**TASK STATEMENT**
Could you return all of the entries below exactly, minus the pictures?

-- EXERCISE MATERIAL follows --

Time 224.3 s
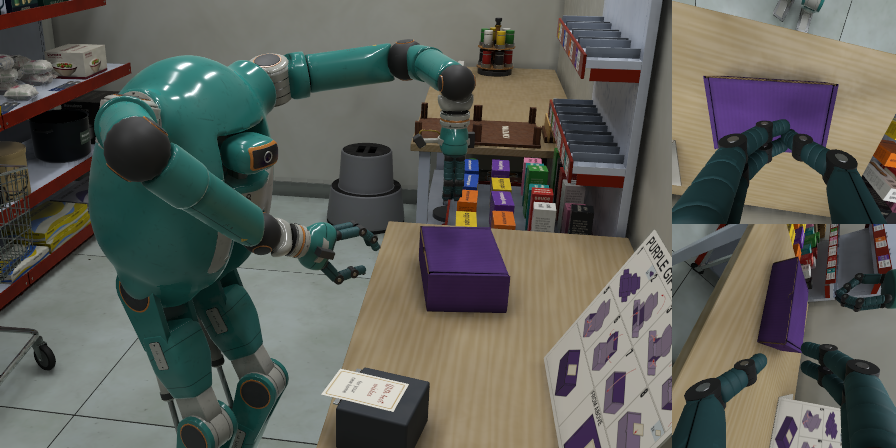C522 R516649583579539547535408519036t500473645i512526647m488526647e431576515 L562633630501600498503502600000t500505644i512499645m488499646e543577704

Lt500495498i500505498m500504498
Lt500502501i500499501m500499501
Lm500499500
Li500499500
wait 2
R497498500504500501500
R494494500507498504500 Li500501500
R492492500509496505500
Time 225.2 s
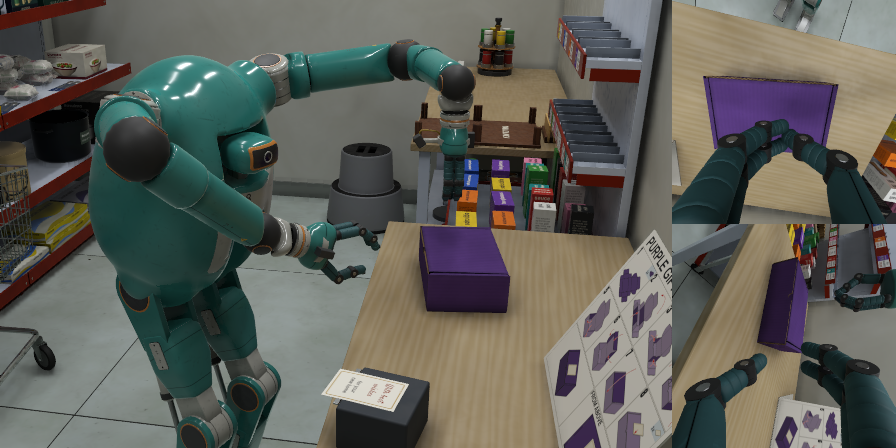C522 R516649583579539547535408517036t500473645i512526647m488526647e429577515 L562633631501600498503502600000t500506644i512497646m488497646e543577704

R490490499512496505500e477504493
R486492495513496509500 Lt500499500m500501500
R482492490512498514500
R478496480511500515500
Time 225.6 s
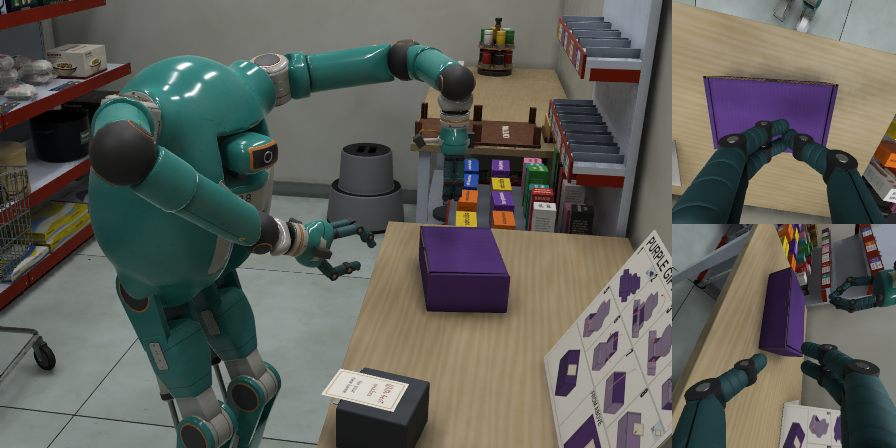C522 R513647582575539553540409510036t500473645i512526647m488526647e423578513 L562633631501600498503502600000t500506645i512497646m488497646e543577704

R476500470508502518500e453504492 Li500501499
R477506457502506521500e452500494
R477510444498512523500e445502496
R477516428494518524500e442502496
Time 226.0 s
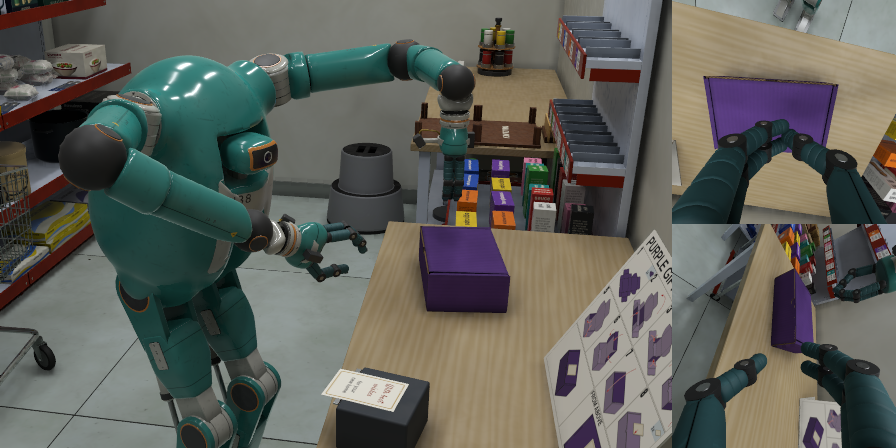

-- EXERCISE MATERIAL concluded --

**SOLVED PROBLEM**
Time 224.3 s
C522 R516649583579539547535408519036t500473645i512526647m488526647e431576515 L562633630501600498503502600000t500505644i512499645m488499646e543577704

Lt500495498i500505498m500504498
Lt500502501i500499501m500499501
Lm500499500
Li500499500
wait 2
R497498500504500501500
R494494500507498504500 Li500501500
R492492500509496505500
Time 225.2 s
C522 R516649583579539547535408517036t500473645i512526647m488526647e429577515 L562633631501600498503502600000t500506644i512497646m488497646e543577704

R490490499512496505500e477504493
R486492495513496509500 Lt500499500m500501500
R482492490512498514500
R478496480511500515500
Time 225.6 s
C522 R513647582575539553540409510036t500473645i512526647m488526647e423578513 L562633631501600498503502600000t500506645i512497646m488497646e543577704

R476500470508502518500e453504492 Li500501499
R477506457502506521500e452500494
R477510444498512523500e445502496
R477516428494518524500e442502496
Time 226.0 s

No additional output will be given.